First, we find that STGRAT gave more attention to six specific nodes (54, 122, 141, 168, 175, and 201) than others when the road was experiencing light traffic (T1 in Fig. 4, A1). Then, as time evolved from T1 to T2, Nodes 54 and 175 gradually received less attention, and Nodes 52, 111, 145, and 201 earned more attention, as shown in Fig. 4 B2. A notable observation at this point is that STGRAT attended to Node 145 and Node 201 (i.e., dark blue bars) more than other nodes. To investigate, we first review Node 145’s speed records (Fig. 4, A2) and find Node 145’s speed tended to precede that of Node 115 by about 30 minutes. Checking correlations between two nodes based on Vector Auto-Regression, we find that Node 115’s speed pattern was highly correlated with that of Node 145 (correlation: 0.59), while it was less correlated with other nodes (e.g., correlation: 0.48 with Node 52). Checking Node 201, we see that the correlation between Node 115 and Node 201 was also high (correlation.: 0.56). An interesting point here is that while both Node 145 and Node 201 is highly correlated with Node 115, the distances from the two nodes to Node 115 are different–0.9 miles between Node 115 and Node 145 and 7.64 miles between Node 115 and Node 201. We believe this is the result of learning spatial relationships–STGRAT chose to attend to two highly correlated nodes at different distances, when the road condition changed from light to heavy traffic.

When the traffic congestion alleviated at 19:35 (Fig. 4, T3), STGRAT attended to its sentinel vector of Head#1 (In), as shown in Fig. 4 B3. This implies that STGRAT decided to utilize the existing features extracted from 18:45 to 19:05. Note that in the sentinel vector, index 0 (top) means the time step of 55 minutes ago and index 11 (bottom) represents the present time step. STGRAT also attended to Node 125 (correlation: 0.43) for updating spatial dependency from a neighboring road (2.7 miles away from Node 115). We see a similar behavior in Head#4 (Out)–STGRAT focused on the sentinel vector, while attending to a distant Node 168 (correlation: 0.59, 7.8 miles away from Node 115).

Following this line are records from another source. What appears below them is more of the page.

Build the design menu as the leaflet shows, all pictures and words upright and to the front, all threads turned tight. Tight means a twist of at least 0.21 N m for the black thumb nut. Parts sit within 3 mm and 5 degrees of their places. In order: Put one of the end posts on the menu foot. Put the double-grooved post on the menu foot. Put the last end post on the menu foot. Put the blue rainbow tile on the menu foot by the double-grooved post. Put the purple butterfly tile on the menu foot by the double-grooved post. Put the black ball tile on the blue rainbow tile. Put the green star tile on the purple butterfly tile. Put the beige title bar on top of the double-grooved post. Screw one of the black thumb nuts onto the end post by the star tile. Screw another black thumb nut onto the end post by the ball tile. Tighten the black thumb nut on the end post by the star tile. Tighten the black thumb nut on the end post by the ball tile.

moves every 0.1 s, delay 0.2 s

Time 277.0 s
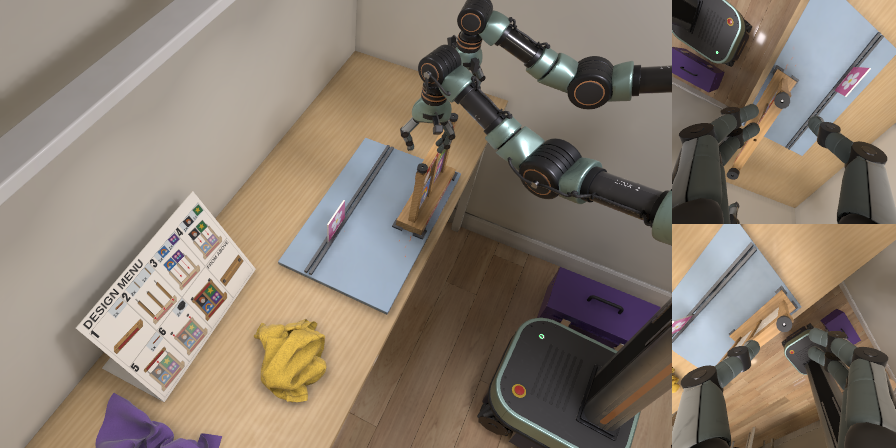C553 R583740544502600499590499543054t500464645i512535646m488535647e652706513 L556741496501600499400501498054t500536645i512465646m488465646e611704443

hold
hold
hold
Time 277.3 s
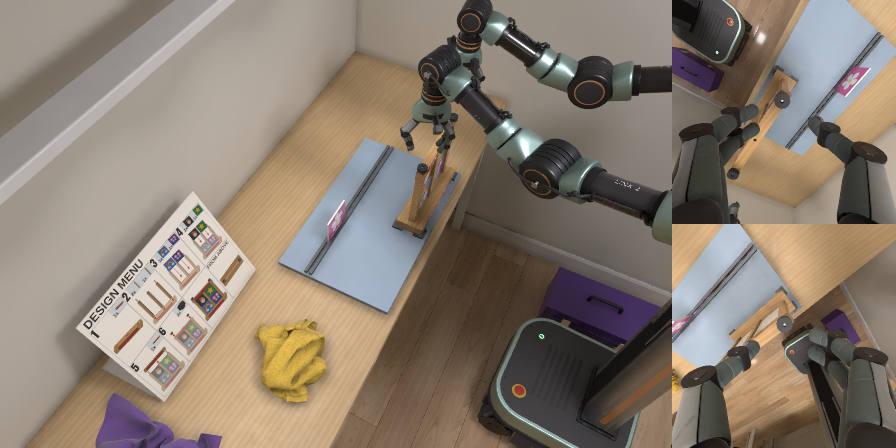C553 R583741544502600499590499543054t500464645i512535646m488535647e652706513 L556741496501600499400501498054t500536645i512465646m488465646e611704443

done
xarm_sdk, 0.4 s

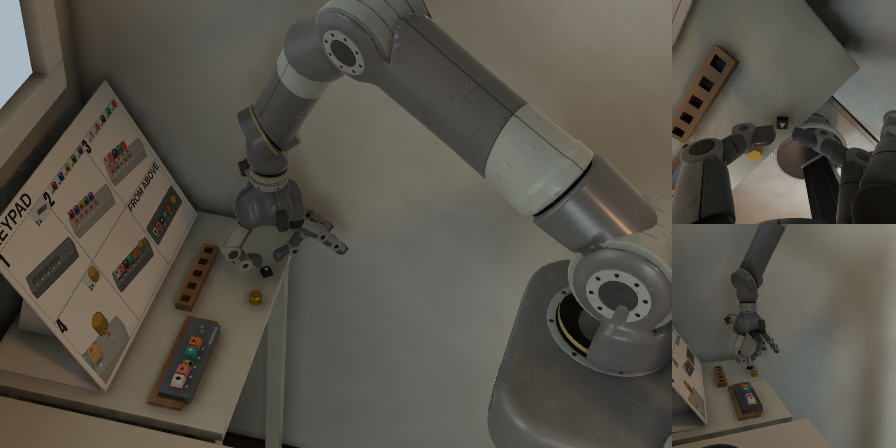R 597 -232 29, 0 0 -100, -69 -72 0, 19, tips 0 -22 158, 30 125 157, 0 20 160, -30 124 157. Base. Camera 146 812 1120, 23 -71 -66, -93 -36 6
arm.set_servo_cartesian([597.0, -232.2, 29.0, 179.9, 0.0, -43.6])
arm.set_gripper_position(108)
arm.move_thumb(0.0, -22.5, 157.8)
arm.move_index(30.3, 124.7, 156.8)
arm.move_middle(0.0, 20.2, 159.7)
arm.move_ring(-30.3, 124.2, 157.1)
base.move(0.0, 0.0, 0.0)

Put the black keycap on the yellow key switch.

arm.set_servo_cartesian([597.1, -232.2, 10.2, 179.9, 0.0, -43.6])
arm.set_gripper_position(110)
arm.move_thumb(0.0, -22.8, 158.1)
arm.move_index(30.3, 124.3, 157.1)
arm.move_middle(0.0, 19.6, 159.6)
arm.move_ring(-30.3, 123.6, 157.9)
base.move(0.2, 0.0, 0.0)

Next, we analyze the first layer’s second head of encoder, decoder, and encoder-decoder (E-D) temporal attention (Fig. 4, D1). Note that Fig. 4 C shows how the input and output sequences are mapped with each axis of the attention heatmaps in D1–D3. We see from Fig. 4 D1 that when Node 115 was not congested (T1), the encoder’s temporal attention and decoder’s temporal attention were equally spread out across all time steps. However, it is interesting that the encoders’ temporal attention gradually became divided into two regions (top-left and bottom-right) as the road became congested, as shown in a series of the heatmaps in Fig. 4 D2. Here, the top-left region represents past unimpeded condition’s information, while the other region means current impeded condition’s information. We believe this divided attention is reasonable, as STGRAT needed to consider two possible future directions at the same time–one with static congestion and another with a changing condition, possible with a recovering speed. It is notable that the first column of the decoder’s temporal attention became darker (D2), implying that STGRAT attended recent information for making predictions in the impeded condition. Overall, STGRAT uses the attention module in an adaptive manner with evolving traffic conditions for effectively capturing temporal dynamics of traffic.

## Conclusion

In this work, we present STGRAT with a novel spatial and temporal attention for accurate traffic speed prediction. Node attention captures the spatial correlation among roads, utilizing graph structure information, while temporal attention captures the temporal dynamics of the road network by directly attending to features in long sequences. The experiment results of the METR-LA and PEMS-BAY datasets indicate that STGRAT achieves the state-of-the-art performance compared to existing methods, including recent deep learning models. We also show that STGRAT records higher accuracy than the baseline models in cases when speeds abruptly change. Lastly, we visualize when and where STGRAT attends for making predictions during traffic congestion. For future work, we plan to conduct more experiments using STGRAT with different spatio-temporal domains and datasets, such as air quality data.